Campus Beat Reporter
There are three hard facts of life: we all die someday, buffalo chicken cheese fries are good when you’re drunk, and internships are valuable. When it comes to finding internships, some are more lucky than others. If a college student has a relative working in a company that is seeking summer interns, they have a substantial advantage when it comes to getting the internship — and that’s totally fine.
On the surface, nepotism might seem like a corrupt practice that perpetuates privilege over ability. However, I would argue that nepotism is inconsequential in the face of diligence, ability, and gumption.
An intern who puts more work and dedication into an internship gets an infinitely greater amount of value from the experience than an intern who doesn’t. An internship has ramifications that go far beyond a single, isolated summer or semester — it isn’t simply a resume-building experience. An internship expands an intern’s network, inspires their curiosity, and teaches them invaluable skills.

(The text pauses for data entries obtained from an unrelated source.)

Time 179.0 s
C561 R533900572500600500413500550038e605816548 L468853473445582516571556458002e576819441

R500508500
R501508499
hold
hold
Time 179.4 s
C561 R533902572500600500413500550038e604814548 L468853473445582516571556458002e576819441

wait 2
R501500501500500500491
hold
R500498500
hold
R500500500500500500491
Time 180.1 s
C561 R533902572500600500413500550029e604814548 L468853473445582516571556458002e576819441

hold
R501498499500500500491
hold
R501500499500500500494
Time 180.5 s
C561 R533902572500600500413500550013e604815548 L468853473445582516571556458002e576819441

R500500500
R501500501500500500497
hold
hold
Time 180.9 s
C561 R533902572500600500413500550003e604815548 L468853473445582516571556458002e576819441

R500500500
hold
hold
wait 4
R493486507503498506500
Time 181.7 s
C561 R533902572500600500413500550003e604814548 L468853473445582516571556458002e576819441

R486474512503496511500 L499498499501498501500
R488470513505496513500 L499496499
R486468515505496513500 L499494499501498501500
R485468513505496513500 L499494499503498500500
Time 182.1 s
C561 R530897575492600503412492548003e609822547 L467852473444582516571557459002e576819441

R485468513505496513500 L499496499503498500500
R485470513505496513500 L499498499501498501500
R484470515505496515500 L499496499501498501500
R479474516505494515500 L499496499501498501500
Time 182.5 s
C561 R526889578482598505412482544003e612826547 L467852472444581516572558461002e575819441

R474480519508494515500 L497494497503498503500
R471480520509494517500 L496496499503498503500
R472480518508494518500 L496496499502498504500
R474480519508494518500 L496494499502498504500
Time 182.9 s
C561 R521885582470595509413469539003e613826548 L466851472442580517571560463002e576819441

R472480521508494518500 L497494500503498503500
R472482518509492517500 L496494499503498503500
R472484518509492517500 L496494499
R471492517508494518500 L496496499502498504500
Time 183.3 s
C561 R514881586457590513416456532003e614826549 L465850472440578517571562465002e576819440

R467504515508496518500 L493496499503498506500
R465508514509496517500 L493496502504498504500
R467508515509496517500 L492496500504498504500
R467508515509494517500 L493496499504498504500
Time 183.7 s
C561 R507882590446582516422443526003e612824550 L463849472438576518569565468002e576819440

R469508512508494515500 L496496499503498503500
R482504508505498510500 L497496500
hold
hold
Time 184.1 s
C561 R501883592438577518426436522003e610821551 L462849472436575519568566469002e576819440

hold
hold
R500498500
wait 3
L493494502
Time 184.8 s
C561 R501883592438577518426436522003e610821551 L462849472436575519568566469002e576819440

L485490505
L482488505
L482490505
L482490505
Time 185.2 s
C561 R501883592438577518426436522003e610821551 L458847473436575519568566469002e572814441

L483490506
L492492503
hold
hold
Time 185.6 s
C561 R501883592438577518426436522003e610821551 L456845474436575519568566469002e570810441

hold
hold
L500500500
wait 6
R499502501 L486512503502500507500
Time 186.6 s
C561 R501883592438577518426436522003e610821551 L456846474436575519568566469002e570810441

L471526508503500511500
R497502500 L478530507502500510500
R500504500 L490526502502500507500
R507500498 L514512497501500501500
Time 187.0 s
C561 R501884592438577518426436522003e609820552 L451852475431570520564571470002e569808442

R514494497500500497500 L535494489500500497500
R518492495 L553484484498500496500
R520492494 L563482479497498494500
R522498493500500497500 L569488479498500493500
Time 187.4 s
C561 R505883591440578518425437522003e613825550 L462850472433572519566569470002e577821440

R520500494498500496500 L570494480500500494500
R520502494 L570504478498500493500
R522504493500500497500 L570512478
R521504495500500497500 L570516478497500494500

As a result, if an intern does not maximize their internship experience and is only there to decorate their resume, they will be worse off than someone without an internship. Keep in mind that an internship is not a student’s end goal. It is merely a jumping off point for bigger and better things.
In the art of samurai sword making, steel is folded at least 20 times before it is turned into an indestructible weapon. In this sense, a student who goes through life coddled by nepotism is like steel folded only once — they will bend at the slightest breeze of the wind. On the other hand, a student who learns from rejection and never gives up is like steel folded a thousand times — not even a tank can hold off their unstoppable force. Therefore, nepotism has nothing to do with giving college interns advantages in the long run; in fact, it might even hurt the intern.
At its core, nepotism is an issue of luck. Luck places you in the right place at the right time — or in the case of nepotism, places you in the right family at the right company.
Simply put, the only thing differentiating two qualified candidates competing for the same position is something completely beyond the scope of their control. Because it is impossible to control the circumstances that place you in a beneficial situation, the only thing you can manipulate is how you choose to act with the opportunities given to you.
If a student is presented with an opportunity, regardless of whether they reached it through nepotism or hard work, it would be wasteful not to take advantage of it. Today’s capitalistic world was not built by equality and fairness, but by opportunists and doers.
Fading are the days of gumption, where courageous men and women braved the unknown, holding down the elements by their throats and yelling, “Look out world! Here I come.” The world’s supply of Paul Bunyans, Amelia Earharts, Ragnar Lothbroks, and Marie Curies are shrinking as a privileged world smothered by technology emerges to supplant the heroics of yore. But today I say to you “No more.”
Brothers and sisters of the world I say to you, “Put down your Facebook and pick up the hammer, for today is the day we build a better world. We shouldn’t be wasting our precious time debating the ethics of nepotism. Instead, we should be kicking down company doors and taking our rightful places with our abilities. Every single one of us has the potential to take the human race farther then it has ever been, if only we’d stop complaining and start doing.”
In the end, it all comes down to the individual in question. Are they willing to maximize any and every opportunity that presents itself? If a student can confidently answer this question in the affirmative, then nepotism is merely a tiny detour in the long marathon of success.
So next time, don’t be jealous when your friend who has a relative working in I.V. Deli Mart gets an internship as a professional buffalo chicken fryer. Look critically at yourself, reexamine your values, and you will find that you are infinitely more capable than a professional buffalo chicken fryer.